3. Identifying the Optimal Alignment Path

Tragedy determines the optimal alignment path between the two trajectories using the Dynamic Time Warping (DTW) algorithm. The researchers first identify the start and end points of the alignment path and optimize these points through bootstrapping. Ultimately, Tragedy selects the alignment path with the lowest average path score.

4. Aligning Pseudotime

Once the alignment path is determined, Tragedy adjusts the pseudotime of the interpolated points so that matched points have similar pseudotime values. For multi-matches, Tragedy handles the scaling of pseudotime values. Finally, Tragedy maps the pseudotime of interpolated points to individual cells, completing the alignment process.

5. Differential Expression Analysis

Tragedy uses a sliding window soft clustering approach to compare differentially expressed genes between the two conditions. The user defines the number of windows and the degree of overlap, and Tragedy assigns cells to different windows based on these parameters. Statistical comparisons are performed within each window, and differentially expressed genes are identified using the Mann-Whitney U test and log2FC calculation.

Key Results

1. Alignment of Simulated Datasets

The researchers generated three sets of simulated datasets using dyngen, including two positive controls and one negative control. Tragedy accurately captured the alignment of trajectories in all simulated datasets, while existing methods such as CellAlign and genes2genes (g2g) performed poorly when handling asymmetric trajectories. Particularly in the negative control dataset, Tragedy correctly identified that there was no shared biological process between the two datasets.

2. Application to Real Datasets

The researchers applied Tragedy to real datasets from Trypanosoma brucei and T-cell development. In the Trypanosoma brucei dataset, Tragedy accurately captured the alignment between wild-type (WT) and zc3h20 knockout (KO) cells and identified more differentially expressed genes. Compared to Seurat and tradeSeq, Tragedy performed better in identifying biologically relevant genes and processes.

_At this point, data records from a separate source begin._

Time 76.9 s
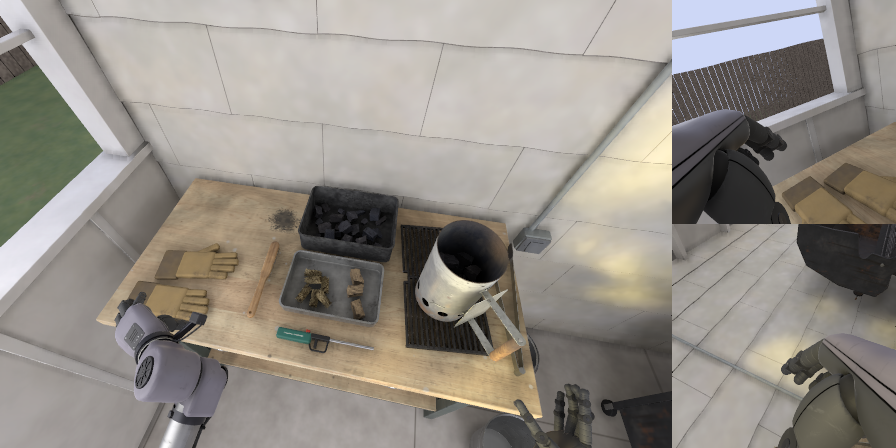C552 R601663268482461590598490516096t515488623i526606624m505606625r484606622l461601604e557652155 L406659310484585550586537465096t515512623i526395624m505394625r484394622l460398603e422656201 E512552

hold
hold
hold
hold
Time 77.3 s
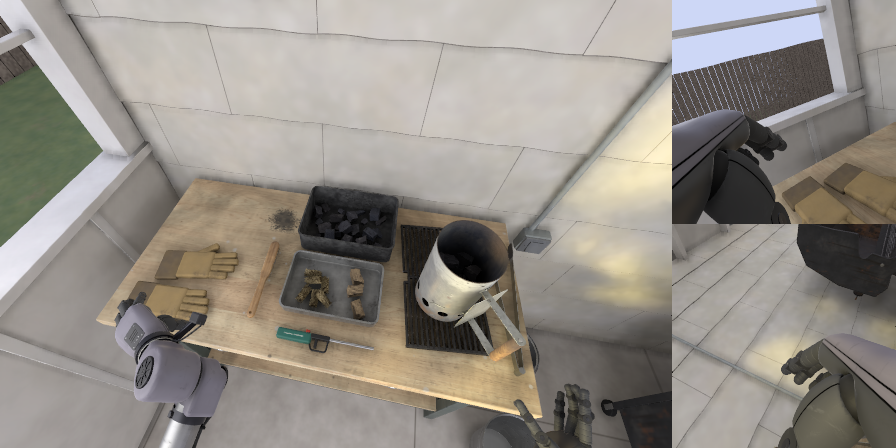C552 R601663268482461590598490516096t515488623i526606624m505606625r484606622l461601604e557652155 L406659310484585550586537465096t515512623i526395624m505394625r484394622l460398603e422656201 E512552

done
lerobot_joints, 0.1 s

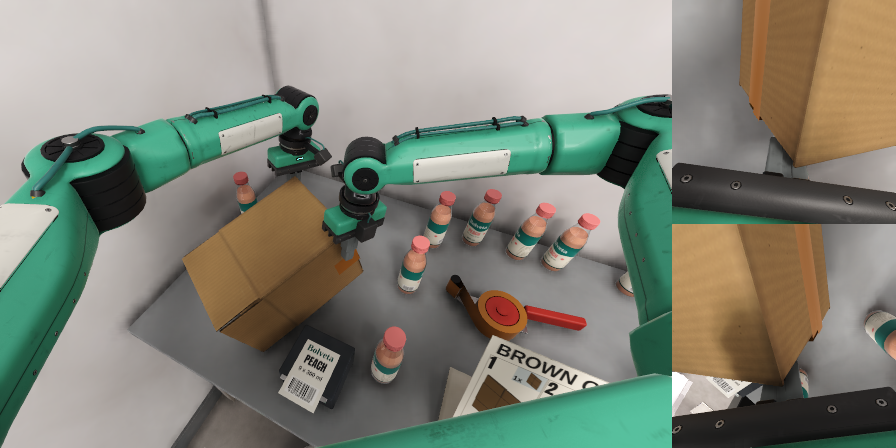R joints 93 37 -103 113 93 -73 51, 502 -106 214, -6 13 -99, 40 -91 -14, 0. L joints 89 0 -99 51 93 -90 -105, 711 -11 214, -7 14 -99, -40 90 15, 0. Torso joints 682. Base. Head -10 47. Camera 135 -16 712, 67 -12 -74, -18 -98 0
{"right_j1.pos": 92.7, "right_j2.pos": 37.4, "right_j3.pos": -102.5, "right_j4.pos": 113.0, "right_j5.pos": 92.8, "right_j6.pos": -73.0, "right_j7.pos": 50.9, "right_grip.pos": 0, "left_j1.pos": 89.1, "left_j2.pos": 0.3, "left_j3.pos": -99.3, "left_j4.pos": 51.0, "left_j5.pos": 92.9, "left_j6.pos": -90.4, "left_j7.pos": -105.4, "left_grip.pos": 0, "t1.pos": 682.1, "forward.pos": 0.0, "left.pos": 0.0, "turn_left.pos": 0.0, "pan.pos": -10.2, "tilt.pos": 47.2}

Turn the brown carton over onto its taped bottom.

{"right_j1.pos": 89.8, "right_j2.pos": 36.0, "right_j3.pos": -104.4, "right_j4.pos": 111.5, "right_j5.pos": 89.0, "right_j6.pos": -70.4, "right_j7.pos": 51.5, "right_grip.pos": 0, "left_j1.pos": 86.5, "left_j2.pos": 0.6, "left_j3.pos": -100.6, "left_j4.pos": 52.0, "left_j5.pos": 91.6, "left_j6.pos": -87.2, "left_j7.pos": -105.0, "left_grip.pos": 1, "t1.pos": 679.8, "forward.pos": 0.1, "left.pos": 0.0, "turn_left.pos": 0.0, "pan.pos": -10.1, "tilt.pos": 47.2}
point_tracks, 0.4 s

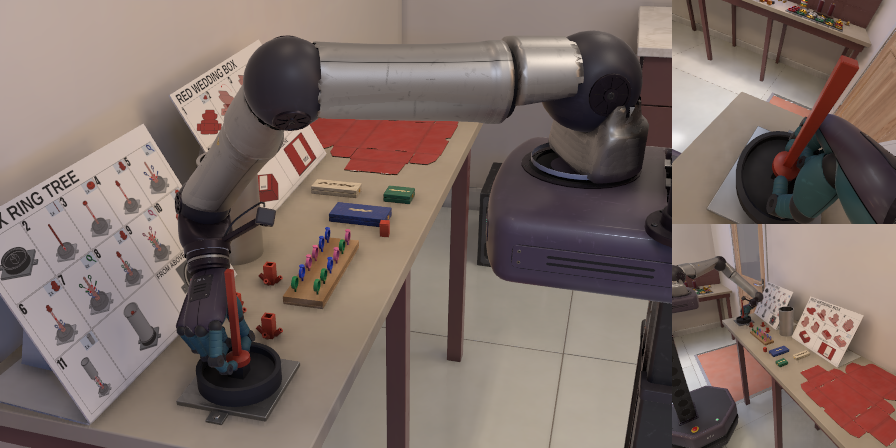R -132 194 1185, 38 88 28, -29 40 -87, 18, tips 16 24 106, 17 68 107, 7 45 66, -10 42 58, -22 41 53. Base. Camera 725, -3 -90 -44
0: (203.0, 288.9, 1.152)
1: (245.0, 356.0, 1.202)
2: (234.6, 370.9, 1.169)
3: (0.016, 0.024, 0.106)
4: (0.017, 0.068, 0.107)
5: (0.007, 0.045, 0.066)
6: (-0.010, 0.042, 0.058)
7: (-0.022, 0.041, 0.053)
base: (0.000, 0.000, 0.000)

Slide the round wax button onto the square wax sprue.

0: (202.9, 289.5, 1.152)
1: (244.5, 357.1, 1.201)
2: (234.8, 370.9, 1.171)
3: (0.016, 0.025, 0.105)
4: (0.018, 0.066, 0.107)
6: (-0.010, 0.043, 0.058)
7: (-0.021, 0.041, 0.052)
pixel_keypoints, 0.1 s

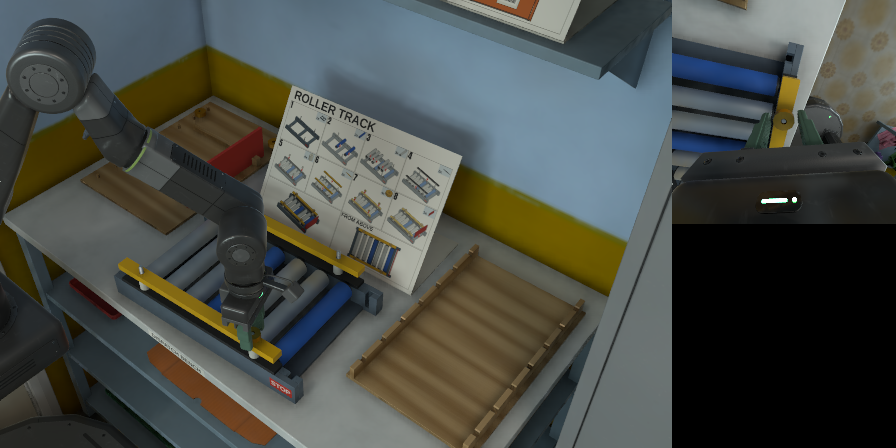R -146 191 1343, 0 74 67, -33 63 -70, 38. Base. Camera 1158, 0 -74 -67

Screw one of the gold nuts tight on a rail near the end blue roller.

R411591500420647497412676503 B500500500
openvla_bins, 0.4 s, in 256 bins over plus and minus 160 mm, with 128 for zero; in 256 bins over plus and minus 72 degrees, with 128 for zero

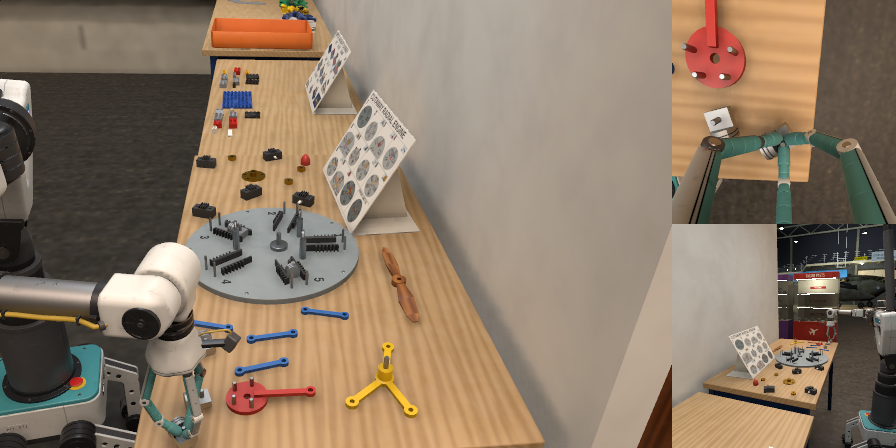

In the T-cell development dataset, Tragedy successfully compared the developmental trajectories of wild-type and bcl11b knockout cells and identified more differentially expressed genes. Tragedy’s runtime was also significantly shorter than that of tradeSeq, while providing richer biological insights.

Conclusion and Significance

The introduction of the Tragedy method provides a new tool for trajectory alignment and differential expression analysis in single-cell transcriptomics. Compared to existing methods, Tragedy allows for the direct alignment of independent cell developmental trajectories without dataset integration, thereby avoiding errors that may arise during the integration process. Through this method, researchers can more accurately identify differentially expressed genes and biological processes under different conditions, providing a more precise tool for understanding cell development and differentiation.

Research Highlights

  1. Innovative Alignment Method: Tragedy achieves precise alignment of independent trajectories through interpolated points and the DTW algorithm, avoiding errors in dataset integration.
  2. Efficient Differential Expression Analysis: Tragedy uses a sliding window soft clustering approach to identify more differentially expressed genes under different conditions, providing richer biological insights.
  3. Broad Application Scenarios: Tragedy is not only applicable to simulated datasets but can also handle complex real datasets, such as Trypanosoma brucei and T-cell development.

Future Prospects

With the continuous development of single-cell sequencing technology, the Tragedy method is expected to find applications in more biological studies. Particularly in combination with perturb-seq and lineage tracing techniques, Tragedy will be able to more accurately analyze gene expression dynamics during cell development, offering new perspectives on the mechanisms of cell fate determination.